Robert Haas napsal(a):
On Thu, Oct 1, 2009 at 1:37 PM, Tom Lane <t...@sss.pgh.pa.us> wrote:
Petr Jelinek <pjmo...@pjmodos.net> writes:
because it seems like merging privileges seems to be acceptable for most
(although I am not sure I like it, but I don't have better solution for
managing conflicts), I changed the patch to do just that.
It's not clear to me whether we have consensus on this approach.

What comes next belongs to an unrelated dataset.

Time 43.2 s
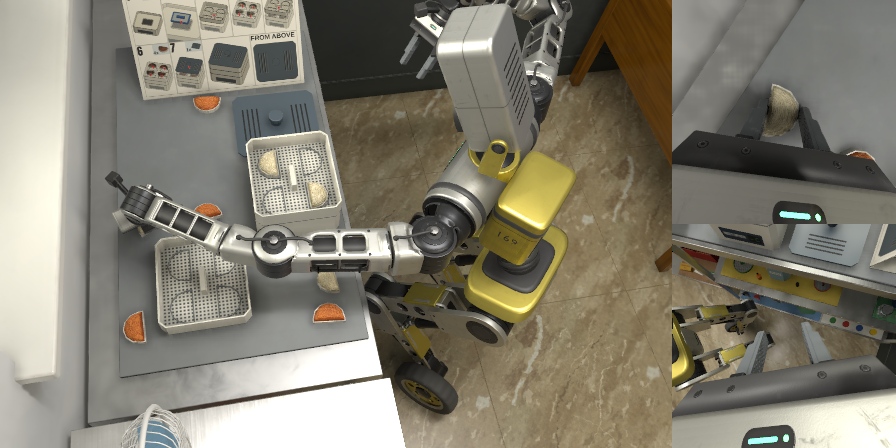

Last chance for objections, anyone?
The main argument I can see against doing it this way is that it doesn't
provide a means for overriding the hard-wired public grants for object
types that have such (principally functions). I think that a reasonable
way to address that issue would be for a follow-on patch that allows
changing the hard-wired default privileges for object types. It might
well be that no one cares enough for it to matter, though. I think that
in most simple cases what's needed is a way to add privileges, not
subtract them --- and we're already agreed that this mechanism is only
meant to simplify simple cases.
I'm going to reiterate what I suggested upthread... let's let the
default, global default ACL contain the hard-wired privileges, instead
of making them hardwired. Then your objects will get those privileges
not because they are hard-wired, but because you haven't changed your
global default ACL to not contain them.
That's somewhat how I implemented it although not just on global level
but in any single filter, what we now have as defaults (before this
patch) is used as template for default acls and you can revoke it. You
just can't revoke anything you granted anywhere in the default acls chain.